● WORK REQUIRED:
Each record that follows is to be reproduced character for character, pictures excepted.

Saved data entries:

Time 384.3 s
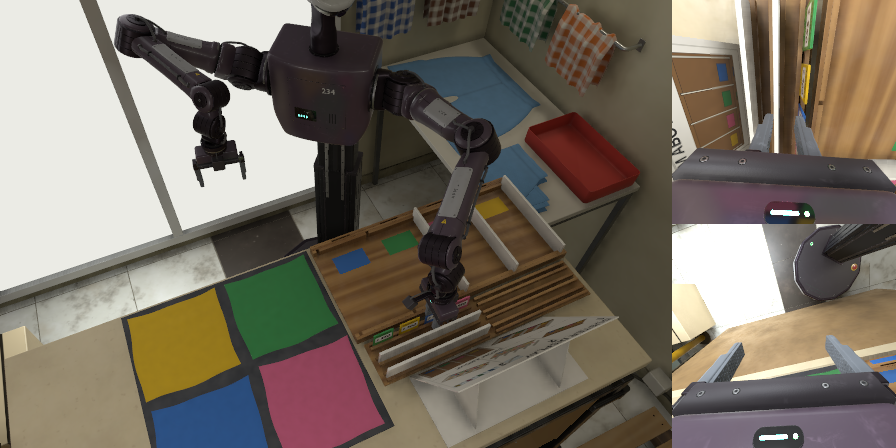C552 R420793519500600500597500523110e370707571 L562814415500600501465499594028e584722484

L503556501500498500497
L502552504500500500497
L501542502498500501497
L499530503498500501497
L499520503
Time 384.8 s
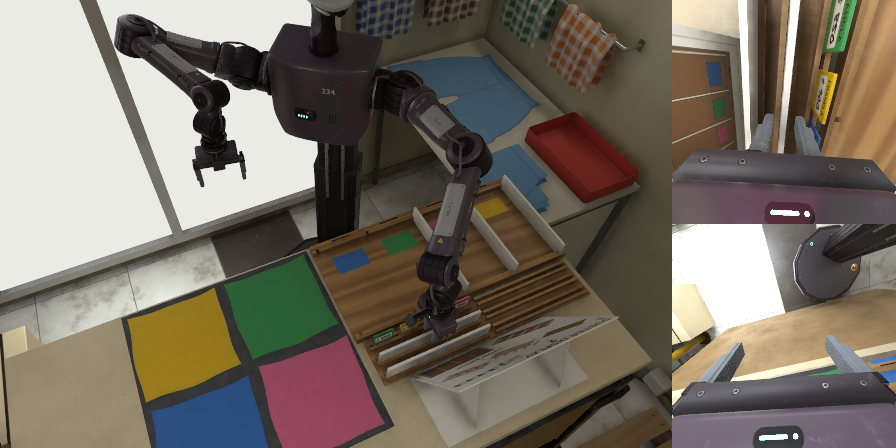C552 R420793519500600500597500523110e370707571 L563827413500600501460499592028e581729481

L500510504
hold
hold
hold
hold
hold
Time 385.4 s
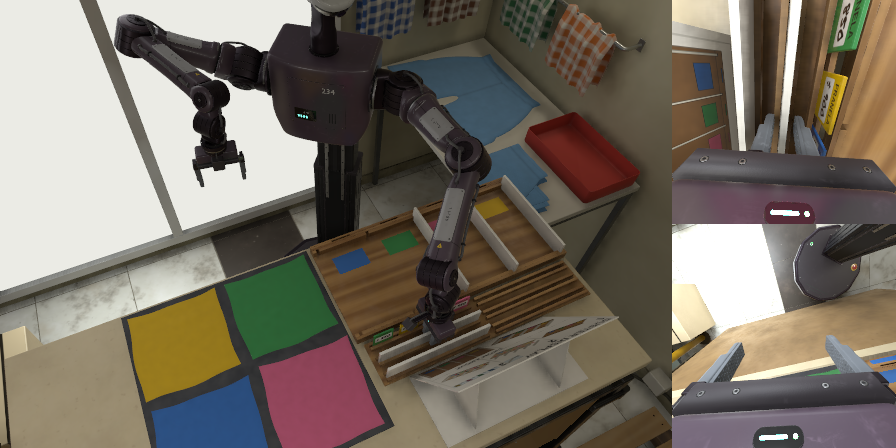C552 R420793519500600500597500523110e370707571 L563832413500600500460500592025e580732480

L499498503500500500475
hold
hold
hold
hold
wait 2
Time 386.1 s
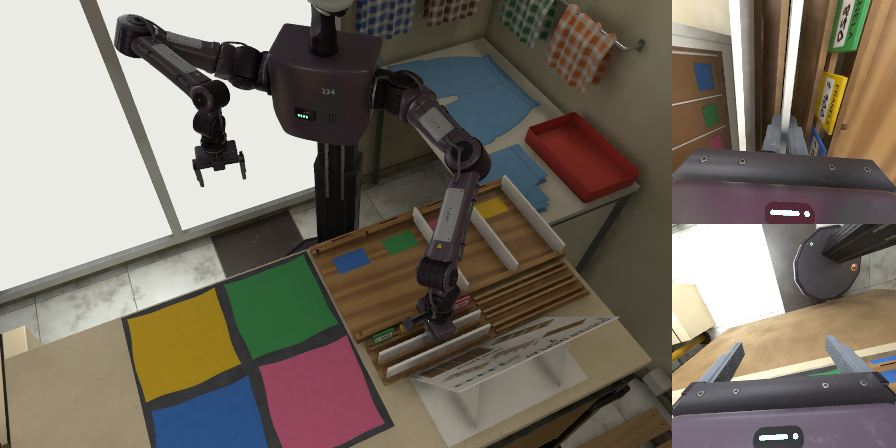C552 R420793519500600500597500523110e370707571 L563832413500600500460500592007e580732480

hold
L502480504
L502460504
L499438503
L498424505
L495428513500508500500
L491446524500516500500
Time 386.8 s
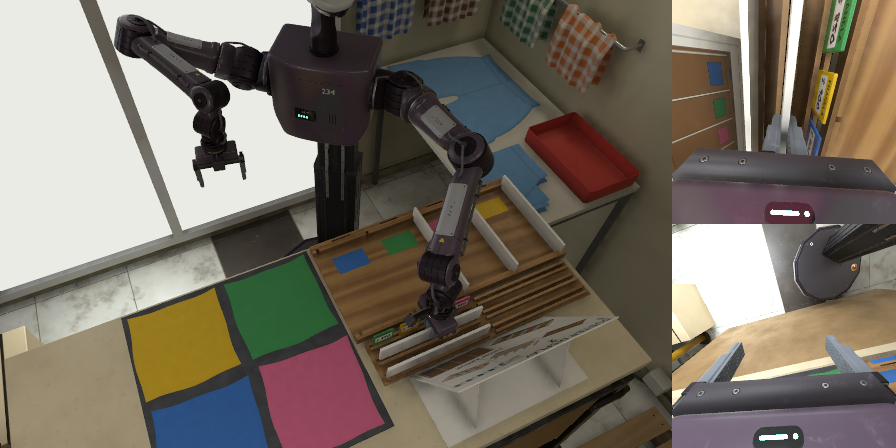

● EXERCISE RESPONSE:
Time 384.3 s
C552 R420793519500600500597500523110e370707571 L562814415500600501465499594028e584722484

L503556501500498500497
L502552504500500500497
L501542502498500501497
L499530503498500501497
L499520503
Time 384.8 s
C552 R420793519500600500597500523110e370707571 L563827413500600501460499592028e581729481

L500510504
hold
hold
hold
hold
hold
Time 385.4 s
C552 R420793519500600500597500523110e370707571 L563832413500600500460500592025e580732480

L499498503500500500475
hold
hold
hold
hold
wait 2
Time 386.1 s
C552 R420793519500600500597500523110e370707571 L563832413500600500460500592007e580732480

hold
L502480504
L502460504
L499438503
L498424505
L495428513500508500500
L491446524500516500500
Time 386.8 s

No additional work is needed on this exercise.